Javi Llor

Personal information
- Full name: Javier Llor Igualada
- Date of birth: 8 April 1996 (age 30)
- Place of birth: Alicante, Spain
- Height: 1.73 m (5 ft 8 in)
- Position: Midfielder

Team information
- Current team: Orihuela

Youth career
- Alicante
- 2014–2015: Elche

Senior career*
- Years: Team / Apps / (Gls)
- 2014–2017: Elche B / 79 / (11)
- 2017: Elche / 1 / (0)
- 2017–2018: Levante B / 18 / (0)
- 2018–2019: Ontinyent / 24 / (1)
- 2019–: Orihuela / 5 / (0)

= Javi Llor =

Spanish footballer (born 1996)

Javier 'Javi' Llor Igualada (born 3 March 1996) is a Spanish footballer who plays for Orihuela CF as a central midfielder.

==Club career==
Born in Alicante, Valencian Community, Llor joined Elche CF's youth setup in 2014 after starting out at Alicante CF. He made his senior debut for the reserves on 31 August of that year, starting in a 0–1 away loss against CF Badalona in the Segunda División B.
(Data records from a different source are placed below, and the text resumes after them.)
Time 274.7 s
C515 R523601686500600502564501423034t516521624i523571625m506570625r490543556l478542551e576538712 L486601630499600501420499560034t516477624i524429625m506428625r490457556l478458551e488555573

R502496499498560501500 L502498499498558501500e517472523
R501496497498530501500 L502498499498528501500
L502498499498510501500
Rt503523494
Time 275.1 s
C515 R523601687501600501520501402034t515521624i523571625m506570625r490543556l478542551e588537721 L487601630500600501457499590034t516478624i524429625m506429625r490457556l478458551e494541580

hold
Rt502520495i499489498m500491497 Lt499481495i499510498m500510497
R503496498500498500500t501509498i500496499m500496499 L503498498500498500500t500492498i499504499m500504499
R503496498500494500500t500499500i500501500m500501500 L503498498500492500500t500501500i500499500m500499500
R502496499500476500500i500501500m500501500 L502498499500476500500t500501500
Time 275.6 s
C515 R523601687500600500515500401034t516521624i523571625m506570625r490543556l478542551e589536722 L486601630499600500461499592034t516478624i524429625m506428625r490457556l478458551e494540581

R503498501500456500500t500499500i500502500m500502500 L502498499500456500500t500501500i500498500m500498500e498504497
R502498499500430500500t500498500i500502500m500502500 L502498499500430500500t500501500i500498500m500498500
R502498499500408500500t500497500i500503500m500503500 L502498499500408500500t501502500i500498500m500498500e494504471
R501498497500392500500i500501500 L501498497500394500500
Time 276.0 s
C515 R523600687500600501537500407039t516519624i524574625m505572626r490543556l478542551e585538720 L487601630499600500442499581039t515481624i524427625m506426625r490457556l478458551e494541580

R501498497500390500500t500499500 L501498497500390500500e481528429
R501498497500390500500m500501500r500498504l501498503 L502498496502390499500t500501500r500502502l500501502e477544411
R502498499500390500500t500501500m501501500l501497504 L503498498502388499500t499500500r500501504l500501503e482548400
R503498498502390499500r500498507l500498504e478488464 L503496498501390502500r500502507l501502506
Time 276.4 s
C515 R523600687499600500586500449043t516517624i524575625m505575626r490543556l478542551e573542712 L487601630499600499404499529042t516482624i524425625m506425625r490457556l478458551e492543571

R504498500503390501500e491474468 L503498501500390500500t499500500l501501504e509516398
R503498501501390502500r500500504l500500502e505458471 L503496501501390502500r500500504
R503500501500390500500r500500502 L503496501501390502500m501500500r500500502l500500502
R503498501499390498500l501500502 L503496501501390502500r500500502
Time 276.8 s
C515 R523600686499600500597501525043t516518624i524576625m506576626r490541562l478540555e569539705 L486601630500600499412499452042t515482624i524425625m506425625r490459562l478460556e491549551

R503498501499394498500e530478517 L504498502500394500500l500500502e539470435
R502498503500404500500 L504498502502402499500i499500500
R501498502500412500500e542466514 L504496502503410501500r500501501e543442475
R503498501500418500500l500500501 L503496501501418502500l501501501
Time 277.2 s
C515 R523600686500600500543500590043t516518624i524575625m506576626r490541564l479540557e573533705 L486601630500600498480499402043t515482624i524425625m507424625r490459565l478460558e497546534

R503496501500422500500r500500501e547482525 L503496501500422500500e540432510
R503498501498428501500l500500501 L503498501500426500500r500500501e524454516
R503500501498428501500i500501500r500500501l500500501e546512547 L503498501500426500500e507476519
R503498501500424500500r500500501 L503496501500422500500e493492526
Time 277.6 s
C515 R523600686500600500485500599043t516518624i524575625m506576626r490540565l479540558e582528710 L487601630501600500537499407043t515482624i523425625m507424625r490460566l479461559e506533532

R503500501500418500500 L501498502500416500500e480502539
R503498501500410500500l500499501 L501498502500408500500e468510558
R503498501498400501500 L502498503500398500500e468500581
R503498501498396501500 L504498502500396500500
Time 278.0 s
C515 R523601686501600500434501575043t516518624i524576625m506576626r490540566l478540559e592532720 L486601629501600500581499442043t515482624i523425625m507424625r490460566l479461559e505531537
Llor scored his first professional goal on 30 August 2015, netting the first in a 3–0 home win against CD Acero. On 14 April 2016, he signed a new two-year contract at the Estadio Manuel Martínez Valero.

Llor first appeared in competitive matches with the first team debut on 10 June 2017, coming on as a late substitute for Guillermo in a 0–2 Segunda División away loss to Real Oviedo. On 18 August he moved to another reserve team, Atlético Levante UD of Tercera División.

On 31 August 2018, Llor joined Ontinyent CF also in the third level. On 28 March 2019, after the club's dissolution, he left.

On 12 April 2019, Llor signed with division four side Orihuela CF.